How to determine number of register per thread How to determine number of register per thread from a

Hello everyone,

Already this is my first post so hopefully I perfect spot at the right post, and sorry for my English but I’m French … External Image

So here’s my problem:

I’m working on a Tesla c2050 in double precision, and watching the result with cuda profile I don’t understand how cuda determined the number of register per threads.

For exemple here is kernel (it is a little long sorry):

__global__ void

FindIntersection (int modelId,

		  TModel *models, 

		  int nRay,

		  int *panels,

		  double * thit,

		  double *icrapPtr,

		  double *tPtr,

		  double *nv)

{

  if (blockIdx.x >= nRay) return;

  if (threadIdx.x >= MAX_THREAD_PER_BLOCK_2) return;

__shared__ int s_found;

  __shared__ double s_tmin[MAX_THREAD_PER_BLOCK_2];

  __shared__ int s_ipanel[MAX_THREAD_PER_BLOCK_2];

  s_found = 0;

  s_tmin[threadIdx.x] = MY_INFINITY;

  s_ipanel[threadIdx.x] = -1;

__syncthreads();

int i, delta;

  TModel *model = &models[modelId];

  double th_thit;

delta = (model->nCube / blockDim.x) + 1;

for (i = threadIdx.x * delta ; (i < threadIdx.x * delta + delta) && (i < model->nCube) ; i++)

    {

      th_thit = thit[i * MAX_NB_RAY + blockIdx.x];

      if (th_thit < s_tmin[threadIdx.x])

	{

	  s_tmin[threadIdx.x] = th_thit;

	  s_ipanel[threadIdx.x] = panels[i * MAX_NB_RAY + blockIdx.x];

	  s_found = 1;

	}

    }

__syncthreads();

if (threadIdx.x == 0)

    {

      if (s_found)

	{

	  th_thit = MY_INFINITY;

	  for (i=0 ; i < MAX_THREAD_PER_BLOCK_2 ; i++)

	    {

	      if (s_tmin[i] < th_thit)

		{

		  th_thit = s_tmin[i];

		  delta = s_ipanel[i];

		}

	    }

	  	  

	  icrapPtr[blockIdx.x] = 1;

	  tPtr[blockIdx.x] = th_thit;

	  

	  nv[3 * blockIdx.x] = model->triangles[delta * 12 + 7];

	  nv[3 * blockIdx.x + 1] = model->triangles[delta * 12 + 8];

	  nv[3 * blockIdx.x + 2] = model->triangles[delta * 12 + 9];

	}

      else

	{

	  icrapPtr[blockIdx.x] = 0;

	  tPtr[blockIdx.x] = -1;

	}

    }

}

So from this code, how many register are used by each thread in your opinion ?

Thank you

PS : The correct answer according cuda profile is 24 … BUT WHY ???

Pass the -Xptxas=“-v” option to nvcc, and the compiler will emit the exact register usages of the compiled kernel.

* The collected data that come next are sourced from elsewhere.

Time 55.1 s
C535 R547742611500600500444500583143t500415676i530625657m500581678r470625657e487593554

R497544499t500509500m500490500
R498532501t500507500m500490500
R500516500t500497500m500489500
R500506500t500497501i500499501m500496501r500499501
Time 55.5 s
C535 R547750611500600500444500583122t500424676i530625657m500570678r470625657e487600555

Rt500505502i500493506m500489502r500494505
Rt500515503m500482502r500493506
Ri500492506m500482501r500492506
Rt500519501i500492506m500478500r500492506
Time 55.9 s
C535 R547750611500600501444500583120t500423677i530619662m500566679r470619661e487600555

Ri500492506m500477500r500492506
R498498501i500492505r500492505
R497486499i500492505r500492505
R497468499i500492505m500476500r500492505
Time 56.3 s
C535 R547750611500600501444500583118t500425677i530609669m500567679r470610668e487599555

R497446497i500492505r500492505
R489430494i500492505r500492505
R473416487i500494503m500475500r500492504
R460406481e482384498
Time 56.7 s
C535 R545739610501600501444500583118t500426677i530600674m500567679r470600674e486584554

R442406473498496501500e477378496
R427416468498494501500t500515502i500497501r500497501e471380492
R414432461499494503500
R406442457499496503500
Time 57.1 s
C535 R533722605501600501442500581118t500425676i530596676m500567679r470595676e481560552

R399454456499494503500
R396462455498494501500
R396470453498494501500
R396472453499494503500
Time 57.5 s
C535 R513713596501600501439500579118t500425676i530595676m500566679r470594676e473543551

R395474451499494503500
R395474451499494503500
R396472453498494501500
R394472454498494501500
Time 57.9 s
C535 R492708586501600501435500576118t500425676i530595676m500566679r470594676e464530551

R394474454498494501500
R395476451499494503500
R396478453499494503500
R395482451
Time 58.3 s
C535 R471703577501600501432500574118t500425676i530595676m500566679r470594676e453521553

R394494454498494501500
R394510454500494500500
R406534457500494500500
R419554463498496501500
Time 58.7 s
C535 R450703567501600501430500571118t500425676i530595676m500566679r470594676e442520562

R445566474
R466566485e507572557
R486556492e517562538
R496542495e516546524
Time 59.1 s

It is impossible to estimate register usage from uncompiled C code - the compiler and assembler uses very complex and aggressive optimization strategies that include code reordering, register re-use, spilling to local memory, dead code removal, result computation during compilation, function in-lining and a whole bunch of other stuff. You have asked a “how long is a piece of string?” question to which there is no answer other than to compile the code, and the code you posted won’t compile…

Thank you for answer
So we can not determine the number of registers used per thread because NVCC optimize my code …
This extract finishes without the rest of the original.